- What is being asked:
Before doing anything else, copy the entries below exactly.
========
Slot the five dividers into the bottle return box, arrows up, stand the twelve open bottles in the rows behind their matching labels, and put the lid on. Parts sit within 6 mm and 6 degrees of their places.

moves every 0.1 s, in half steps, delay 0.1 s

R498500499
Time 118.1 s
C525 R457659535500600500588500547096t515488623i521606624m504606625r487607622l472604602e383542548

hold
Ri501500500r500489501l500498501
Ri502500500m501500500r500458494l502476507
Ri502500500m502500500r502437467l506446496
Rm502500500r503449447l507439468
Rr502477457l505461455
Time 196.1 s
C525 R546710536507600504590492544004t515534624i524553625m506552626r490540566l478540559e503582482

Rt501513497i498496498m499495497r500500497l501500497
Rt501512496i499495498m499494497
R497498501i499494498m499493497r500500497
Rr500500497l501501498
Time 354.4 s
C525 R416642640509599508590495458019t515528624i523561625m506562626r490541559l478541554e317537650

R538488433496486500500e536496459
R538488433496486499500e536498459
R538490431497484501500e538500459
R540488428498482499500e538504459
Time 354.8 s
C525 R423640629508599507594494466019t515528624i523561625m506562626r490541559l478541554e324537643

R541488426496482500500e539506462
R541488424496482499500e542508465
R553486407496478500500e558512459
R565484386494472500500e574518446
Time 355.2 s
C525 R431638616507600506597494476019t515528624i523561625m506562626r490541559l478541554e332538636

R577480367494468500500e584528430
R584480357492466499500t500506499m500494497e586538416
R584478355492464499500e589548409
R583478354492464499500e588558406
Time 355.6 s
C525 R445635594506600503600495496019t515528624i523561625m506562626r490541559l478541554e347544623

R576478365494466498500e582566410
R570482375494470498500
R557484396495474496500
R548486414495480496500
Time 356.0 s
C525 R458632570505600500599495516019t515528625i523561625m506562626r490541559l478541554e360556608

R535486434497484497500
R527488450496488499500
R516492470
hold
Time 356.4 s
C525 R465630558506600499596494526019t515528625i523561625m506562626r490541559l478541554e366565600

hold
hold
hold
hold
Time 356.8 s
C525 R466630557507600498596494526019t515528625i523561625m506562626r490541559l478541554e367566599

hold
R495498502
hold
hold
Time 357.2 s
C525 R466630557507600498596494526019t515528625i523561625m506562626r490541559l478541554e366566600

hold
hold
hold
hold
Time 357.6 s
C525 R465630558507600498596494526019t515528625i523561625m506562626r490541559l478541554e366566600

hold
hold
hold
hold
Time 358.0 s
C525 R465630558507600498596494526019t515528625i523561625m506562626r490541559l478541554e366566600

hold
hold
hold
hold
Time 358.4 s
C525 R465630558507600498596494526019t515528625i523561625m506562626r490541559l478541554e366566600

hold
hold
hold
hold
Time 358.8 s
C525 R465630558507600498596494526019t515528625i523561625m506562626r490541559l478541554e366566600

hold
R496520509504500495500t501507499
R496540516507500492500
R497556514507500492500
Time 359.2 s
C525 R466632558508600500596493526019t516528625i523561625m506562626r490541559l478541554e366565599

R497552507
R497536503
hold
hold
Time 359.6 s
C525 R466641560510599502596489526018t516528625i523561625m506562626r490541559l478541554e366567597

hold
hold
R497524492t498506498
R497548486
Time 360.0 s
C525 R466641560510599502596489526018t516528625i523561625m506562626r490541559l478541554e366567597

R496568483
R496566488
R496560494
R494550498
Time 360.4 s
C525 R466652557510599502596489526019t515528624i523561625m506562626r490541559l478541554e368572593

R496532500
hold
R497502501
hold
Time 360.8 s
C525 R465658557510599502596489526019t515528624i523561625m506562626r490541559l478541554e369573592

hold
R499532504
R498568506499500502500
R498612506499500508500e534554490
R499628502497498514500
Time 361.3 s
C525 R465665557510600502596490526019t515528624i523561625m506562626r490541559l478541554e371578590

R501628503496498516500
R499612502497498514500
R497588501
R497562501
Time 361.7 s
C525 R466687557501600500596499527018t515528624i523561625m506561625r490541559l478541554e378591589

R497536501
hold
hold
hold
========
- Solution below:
Slot the five dividers into the bottle return box, arrows up, stand the twelve open bottles in the rows behind their matching labels, and put the lid on. Parts sit within 6 mm and 6 degrees of their places.

moves every 0.1 s, in half steps, delay 0.1 s

R498500499
Time 118.1 s
C525 R457659535500600500588500547096t515488623i521606624m504606625r487607622l472604602e383542548

hold
Ri501500500r500489501l500498501
Ri502500500m501500500r500458494l502476507
Ri502500500m502500500r502437467l506446496
Rm502500500r503449447l507439468
Rr502477457l505461455
Time 196.1 s
C525 R546710536507600504590492544004t515534624i524553625m506552626r490540566l478540559e503582482

Rt501513497i498496498m499495497r500500497l501500497
Rt501512496i499495498m499494497
R497498501i499494498m499493497r500500497
Rr500500497l501501498
Time 354.4 s
C525 R416642640509599508590495458019t515528624i523561625m506562626r490541559l478541554e317537650

R538488433496486500500e536496459
R538488433496486499500e536498459
R538490431497484501500e538500459
R540488428498482499500e538504459
Time 354.8 s
C525 R423640629508599507594494466019t515528624i523561625m506562626r490541559l478541554e324537643

R541488426496482500500e539506462
R541488424496482499500e542508465
R553486407496478500500e558512459
R565484386494472500500e574518446
Time 355.2 s
C525 R431638616507600506597494476019t515528624i523561625m506562626r490541559l478541554e332538636

R577480367494468500500e584528430
R584480357492466499500t500506499m500494497e586538416
R584478355492464499500e589548409
R583478354492464499500e588558406
Time 355.6 s
C525 R445635594506600503600495496019t515528624i523561625m506562626r490541559l478541554e347544623

R576478365494466498500e582566410
R570482375494470498500
R557484396495474496500
R548486414495480496500
Time 356.0 s
C525 R458632570505600500599495516019t515528625i523561625m506562626r490541559l478541554e360556608

R535486434497484497500
R527488450496488499500
R516492470
hold
Time 356.4 s
C525 R465630558506600499596494526019t515528625i523561625m506562626r490541559l478541554e366565600

hold
hold
hold
hold
Time 356.8 s
C525 R466630557507600498596494526019t515528625i523561625m506562626r490541559l478541554e367566599

hold
R495498502
hold
hold
Time 357.2 s
C525 R466630557507600498596494526019t515528625i523561625m506562626r490541559l478541554e366566600

hold
hold
hold
hold
Time 357.6 s
C525 R465630558507600498596494526019t515528625i523561625m506562626r490541559l478541554e366566600

hold
hold
hold
hold
Time 358.0 s
C525 R465630558507600498596494526019t515528625i523561625m506562626r490541559l478541554e366566600

hold
hold
hold
hold
Time 358.4 s
C525 R465630558507600498596494526019t515528625i523561625m506562626r490541559l478541554e366566600

hold
hold
hold
hold
Time 358.8 s
C525 R465630558507600498596494526019t515528625i523561625m506562626r490541559l478541554e366566600

hold
R496520509504500495500t501507499
R496540516507500492500
R497556514507500492500
Time 359.2 s
C525 R466632558508600500596493526019t516528625i523561625m506562626r490541559l478541554e366565599

R497552507
R497536503
hold
hold
Time 359.6 s
C525 R466641560510599502596489526018t516528625i523561625m506562626r490541559l478541554e366567597

hold
hold
R497524492t498506498
R497548486
Time 360.0 s
C525 R466641560510599502596489526018t516528625i523561625m506562626r490541559l478541554e366567597

R496568483
R496566488
R496560494
R494550498
Time 360.4 s
C525 R466652557510599502596489526019t515528624i523561625m506562626r490541559l478541554e368572593

R496532500
hold
R497502501
hold
Time 360.8 s
C525 R465658557510599502596489526019t515528624i523561625m506562626r490541559l478541554e369573592

hold
R499532504
R498568506499500502500
R498612506499500508500e534554490
R499628502497498514500
Time 361.3 s
C525 R465665557510600502596490526019t515528624i523561625m506562626r490541559l478541554e371578590

R501628503496498516500
R499612502497498514500
R497588501
R497562501
Time 361.7 s
C525 R466687557501600500596499527018t515528624i523561625m506561625r490541559l478541554e378591589

R497536501
hold
hold
hold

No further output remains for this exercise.